いま、確かに地方には、地域振興とかインバウンドという名目で大きなお金が回っている。
僕らは、もう20年近く地域の観光振興に携わってきて、なんとなく流れが理解できるのだけど、近年はそのスピードがやたら速く、目まぐるしく、ちょっとついていけないこともある。
たとえば、観光コンテンツがあんまりない、ある田舎町に、けっこうなお金がついた。ポスターを作ってパンフレットを作って、イベントをして、ホームページをつくるのがミッション。
大きな代理店と制作代理店がワンツーで入って実作業のほとんどは半分ほどの金額でウチがやる。
だいたい、これが流れ。
しかし、発注されてから納品までは2ヵ月。
よくよく聞くと、そのホームページやパンフを実際につかう指定管理者は決まっておらず、まだまだ先。
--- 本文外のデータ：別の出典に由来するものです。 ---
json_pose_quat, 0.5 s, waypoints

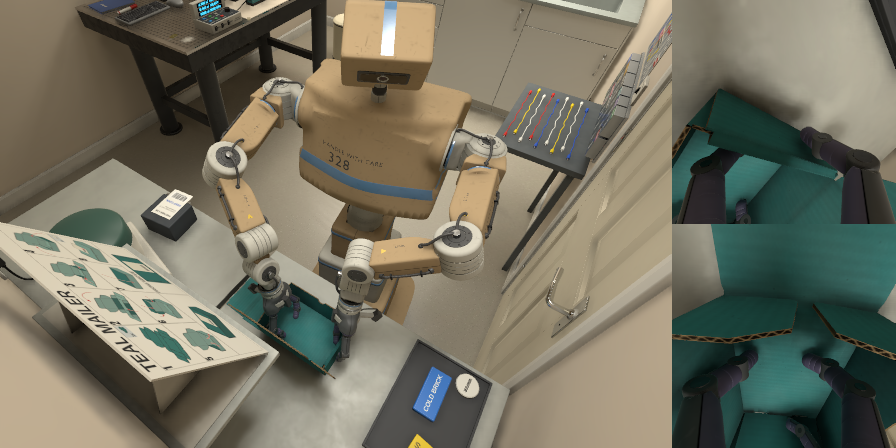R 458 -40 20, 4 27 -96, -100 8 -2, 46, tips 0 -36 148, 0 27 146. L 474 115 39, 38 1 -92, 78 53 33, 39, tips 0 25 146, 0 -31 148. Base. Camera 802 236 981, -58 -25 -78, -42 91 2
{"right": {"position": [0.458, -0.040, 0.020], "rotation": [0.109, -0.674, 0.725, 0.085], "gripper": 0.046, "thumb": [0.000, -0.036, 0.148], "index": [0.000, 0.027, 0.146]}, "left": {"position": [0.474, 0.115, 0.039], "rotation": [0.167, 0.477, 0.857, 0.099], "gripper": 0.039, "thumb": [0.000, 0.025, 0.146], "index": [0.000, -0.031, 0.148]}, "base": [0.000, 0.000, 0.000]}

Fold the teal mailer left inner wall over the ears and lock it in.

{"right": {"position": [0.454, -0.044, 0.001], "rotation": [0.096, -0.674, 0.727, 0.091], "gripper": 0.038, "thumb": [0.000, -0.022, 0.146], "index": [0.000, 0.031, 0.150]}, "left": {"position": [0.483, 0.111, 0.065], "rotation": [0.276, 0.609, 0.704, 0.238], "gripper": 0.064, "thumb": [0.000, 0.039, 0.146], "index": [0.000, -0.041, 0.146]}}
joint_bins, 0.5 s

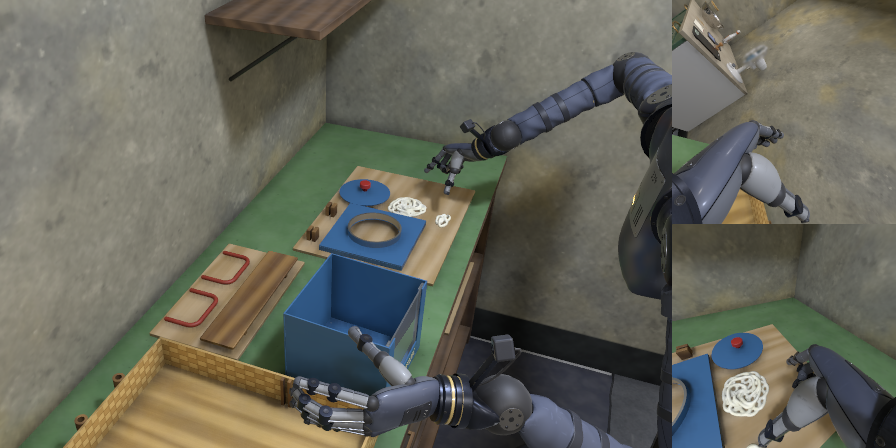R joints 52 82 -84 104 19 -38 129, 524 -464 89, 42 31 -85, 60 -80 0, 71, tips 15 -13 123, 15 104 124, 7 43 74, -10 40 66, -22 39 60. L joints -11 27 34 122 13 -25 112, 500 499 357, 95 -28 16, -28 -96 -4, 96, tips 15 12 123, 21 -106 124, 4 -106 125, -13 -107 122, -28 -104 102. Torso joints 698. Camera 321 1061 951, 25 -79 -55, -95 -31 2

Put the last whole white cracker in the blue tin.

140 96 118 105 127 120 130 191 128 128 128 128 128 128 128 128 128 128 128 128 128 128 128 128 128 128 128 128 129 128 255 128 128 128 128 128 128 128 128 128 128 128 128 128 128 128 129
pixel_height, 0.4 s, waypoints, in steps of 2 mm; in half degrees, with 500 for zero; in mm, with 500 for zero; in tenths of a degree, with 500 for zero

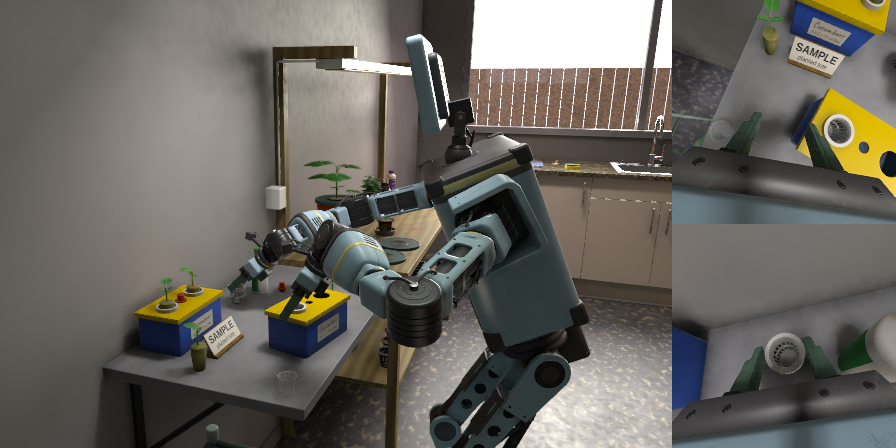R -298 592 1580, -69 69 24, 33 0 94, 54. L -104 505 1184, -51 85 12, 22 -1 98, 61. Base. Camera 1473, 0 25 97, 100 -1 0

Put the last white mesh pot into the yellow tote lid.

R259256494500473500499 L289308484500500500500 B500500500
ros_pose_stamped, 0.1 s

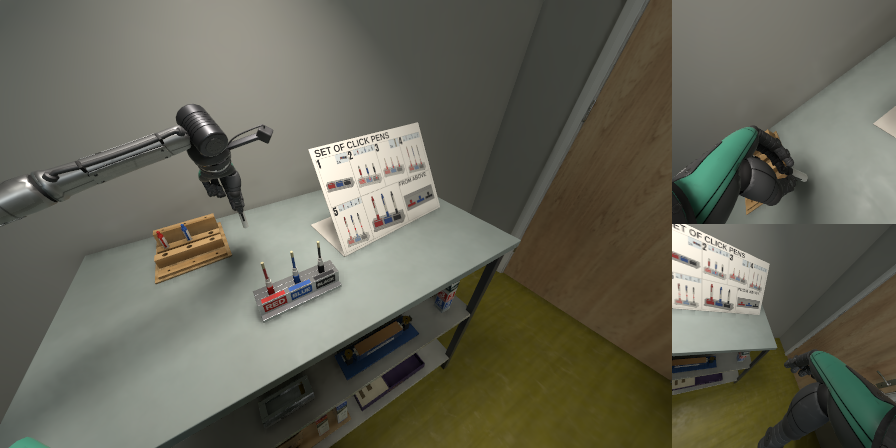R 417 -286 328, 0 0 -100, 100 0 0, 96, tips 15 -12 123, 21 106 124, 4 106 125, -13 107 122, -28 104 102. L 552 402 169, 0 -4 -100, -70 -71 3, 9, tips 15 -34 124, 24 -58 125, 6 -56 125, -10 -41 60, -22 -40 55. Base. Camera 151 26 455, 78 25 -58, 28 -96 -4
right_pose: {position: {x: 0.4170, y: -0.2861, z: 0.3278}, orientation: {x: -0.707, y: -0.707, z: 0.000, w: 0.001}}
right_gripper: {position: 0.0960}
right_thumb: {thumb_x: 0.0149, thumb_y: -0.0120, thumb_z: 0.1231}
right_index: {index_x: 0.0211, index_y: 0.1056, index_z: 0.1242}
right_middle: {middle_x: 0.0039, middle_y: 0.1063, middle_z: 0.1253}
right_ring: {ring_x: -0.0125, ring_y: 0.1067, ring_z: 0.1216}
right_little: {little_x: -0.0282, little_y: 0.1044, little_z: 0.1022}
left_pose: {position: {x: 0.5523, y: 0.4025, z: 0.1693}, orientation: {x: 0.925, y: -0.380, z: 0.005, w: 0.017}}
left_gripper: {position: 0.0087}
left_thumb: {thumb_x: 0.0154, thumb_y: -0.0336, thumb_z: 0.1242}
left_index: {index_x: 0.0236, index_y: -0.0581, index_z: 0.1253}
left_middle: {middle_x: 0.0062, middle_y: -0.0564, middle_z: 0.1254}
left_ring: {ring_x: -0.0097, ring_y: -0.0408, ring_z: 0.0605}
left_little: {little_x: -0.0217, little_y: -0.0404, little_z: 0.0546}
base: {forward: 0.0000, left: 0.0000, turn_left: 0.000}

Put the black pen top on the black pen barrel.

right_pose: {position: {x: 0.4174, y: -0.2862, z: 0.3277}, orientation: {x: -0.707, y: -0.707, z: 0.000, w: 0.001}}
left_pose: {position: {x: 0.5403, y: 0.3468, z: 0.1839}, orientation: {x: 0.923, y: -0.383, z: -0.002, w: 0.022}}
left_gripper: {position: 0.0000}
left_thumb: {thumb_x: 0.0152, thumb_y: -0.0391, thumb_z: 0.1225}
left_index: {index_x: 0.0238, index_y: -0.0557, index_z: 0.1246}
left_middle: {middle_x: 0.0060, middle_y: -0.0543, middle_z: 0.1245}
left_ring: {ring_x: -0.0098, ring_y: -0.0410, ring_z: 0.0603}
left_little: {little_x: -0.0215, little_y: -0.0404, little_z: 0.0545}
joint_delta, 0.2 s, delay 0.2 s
幸い、納品が3月でなくてもいいとのことなので、期間内に完納したい代理店の意見をよそに、指定管理者が決まってその人たちの意見を聞いて作るのがすじだろうと、待つことにした。
だって、ゴミを作るのはもういやだから。
代理店を批判するわけではないし、町を非難するものでもない、ただ、使い道が明確に決まらないのに、しっかりした戦略を立てずにお金だけが回って、結局物だけ作って、納品する。
報告書のために仕事する、つまり報告書が一番価値があるような仕事は、やっぱりしたくないな。